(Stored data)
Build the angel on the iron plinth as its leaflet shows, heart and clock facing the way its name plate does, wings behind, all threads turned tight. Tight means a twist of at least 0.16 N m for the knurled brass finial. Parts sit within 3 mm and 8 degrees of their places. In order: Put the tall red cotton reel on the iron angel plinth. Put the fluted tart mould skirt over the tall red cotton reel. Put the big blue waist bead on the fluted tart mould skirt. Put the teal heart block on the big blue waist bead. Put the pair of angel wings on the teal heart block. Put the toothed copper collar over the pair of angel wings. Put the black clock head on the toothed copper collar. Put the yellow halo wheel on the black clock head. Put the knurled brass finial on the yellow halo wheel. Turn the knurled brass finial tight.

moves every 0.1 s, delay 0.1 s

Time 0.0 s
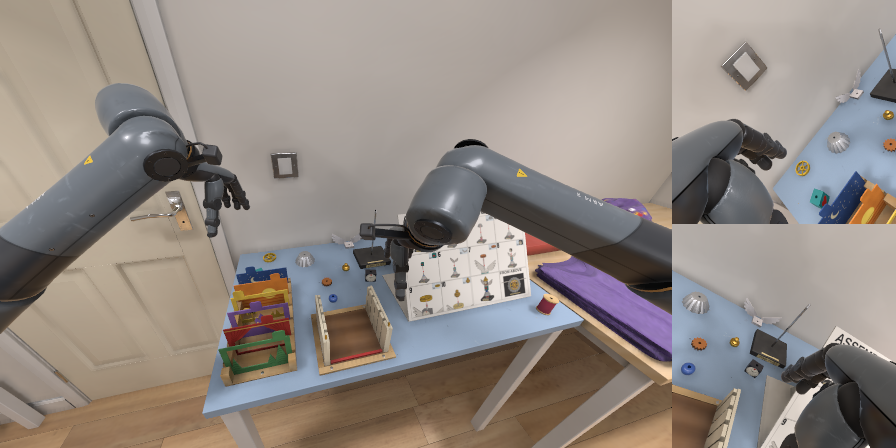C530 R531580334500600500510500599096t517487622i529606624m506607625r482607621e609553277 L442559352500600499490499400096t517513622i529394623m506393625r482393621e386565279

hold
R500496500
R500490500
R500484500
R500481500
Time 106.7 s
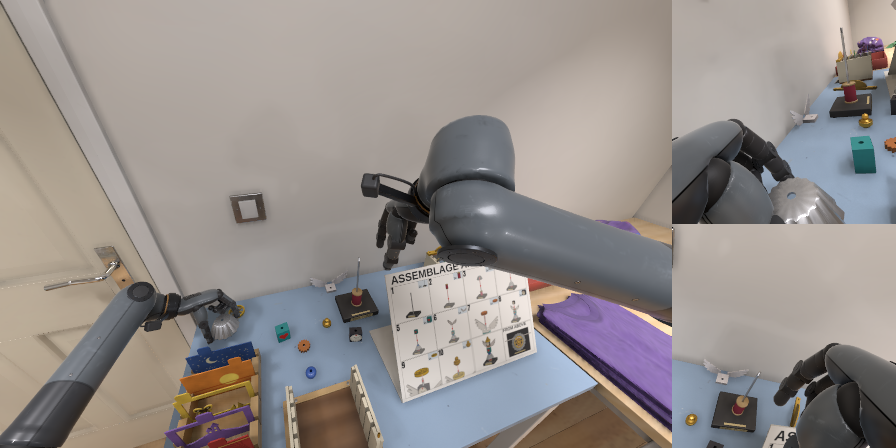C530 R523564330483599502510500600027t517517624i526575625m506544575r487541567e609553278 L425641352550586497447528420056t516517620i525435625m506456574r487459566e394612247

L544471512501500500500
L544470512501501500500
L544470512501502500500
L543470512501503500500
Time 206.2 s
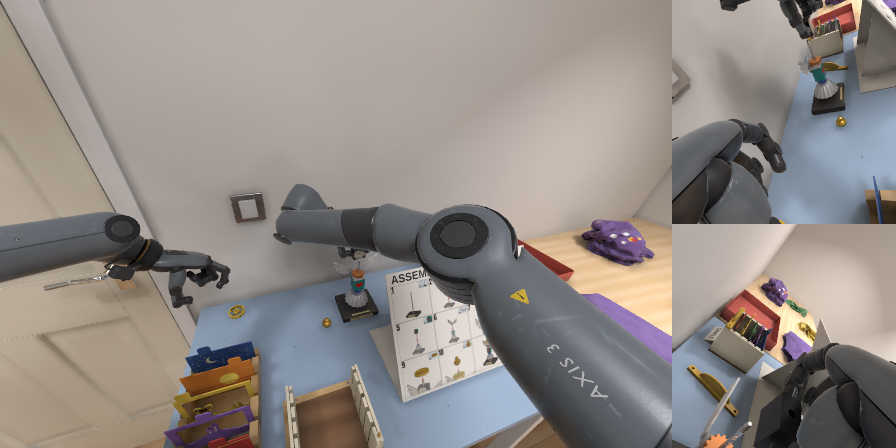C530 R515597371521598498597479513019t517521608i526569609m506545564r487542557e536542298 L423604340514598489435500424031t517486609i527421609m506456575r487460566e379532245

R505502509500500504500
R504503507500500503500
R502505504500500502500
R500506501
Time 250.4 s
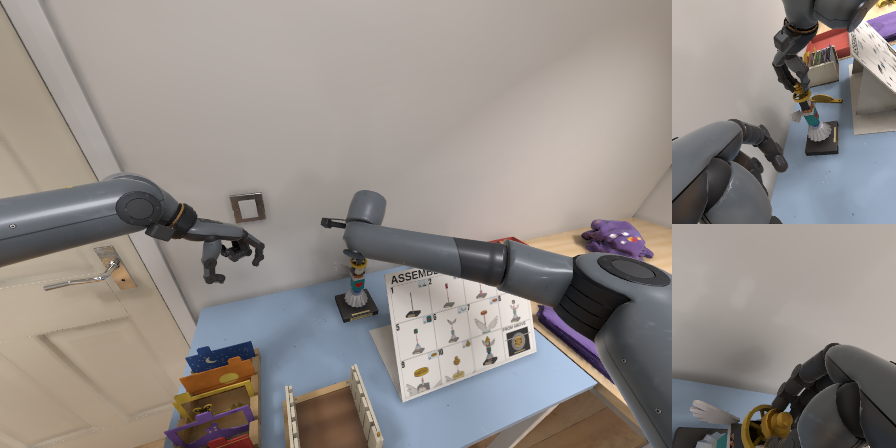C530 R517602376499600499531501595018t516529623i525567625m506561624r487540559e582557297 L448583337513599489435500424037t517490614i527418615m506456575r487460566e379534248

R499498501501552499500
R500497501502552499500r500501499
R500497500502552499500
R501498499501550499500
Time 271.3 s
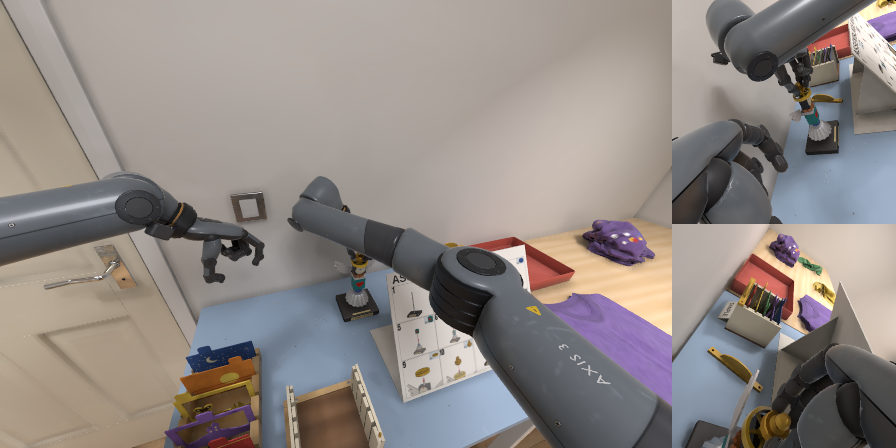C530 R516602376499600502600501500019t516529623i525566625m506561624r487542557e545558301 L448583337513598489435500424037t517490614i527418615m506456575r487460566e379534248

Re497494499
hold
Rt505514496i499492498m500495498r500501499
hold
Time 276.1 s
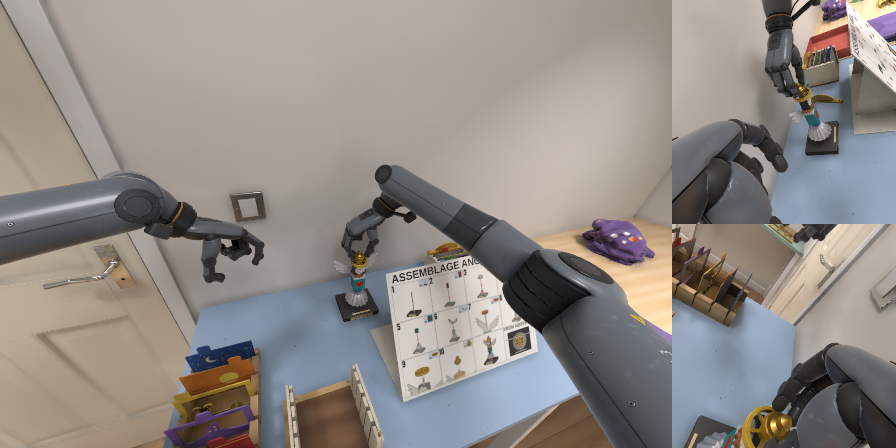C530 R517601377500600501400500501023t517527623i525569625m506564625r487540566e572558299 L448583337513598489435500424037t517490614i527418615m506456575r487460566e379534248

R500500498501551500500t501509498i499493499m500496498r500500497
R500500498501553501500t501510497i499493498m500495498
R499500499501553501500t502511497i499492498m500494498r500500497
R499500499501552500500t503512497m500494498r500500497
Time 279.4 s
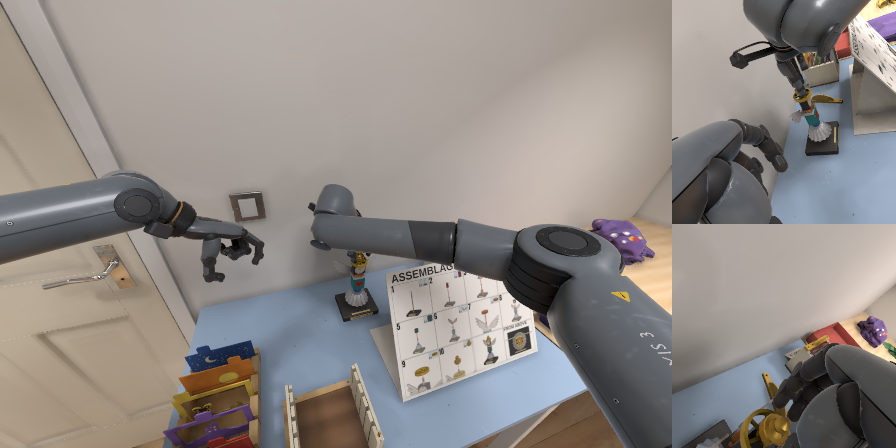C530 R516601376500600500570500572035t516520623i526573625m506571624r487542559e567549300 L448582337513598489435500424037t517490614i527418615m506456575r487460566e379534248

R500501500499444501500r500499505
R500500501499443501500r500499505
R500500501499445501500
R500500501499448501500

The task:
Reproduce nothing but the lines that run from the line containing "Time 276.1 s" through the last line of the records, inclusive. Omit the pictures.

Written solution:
Time 276.1 s
C530 R517601377500600501400500501023t517527623i525569625m506564625r487540566e572558299 L448583337513598489435500424037t517490614i527418615m506456575r487460566e379534248

R500500498501551500500t501509498i499493499m500496498r500500497
R500500498501553501500t501510497i499493498m500495498
R499500499501553501500t502511497i499492498m500494498r500500497
R499500499501552500500t503512497m500494498r500500497
Time 279.4 s
C530 R516601376500600500570500572035t516520623i526573625m506571624r487542559e567549300 L448582337513598489435500424037t517490614i527418615m506456575r487460566e379534248

R500501500499444501500r500499505
R500500501499443501500r500499505
R500500501499445501500
R500500501499448501500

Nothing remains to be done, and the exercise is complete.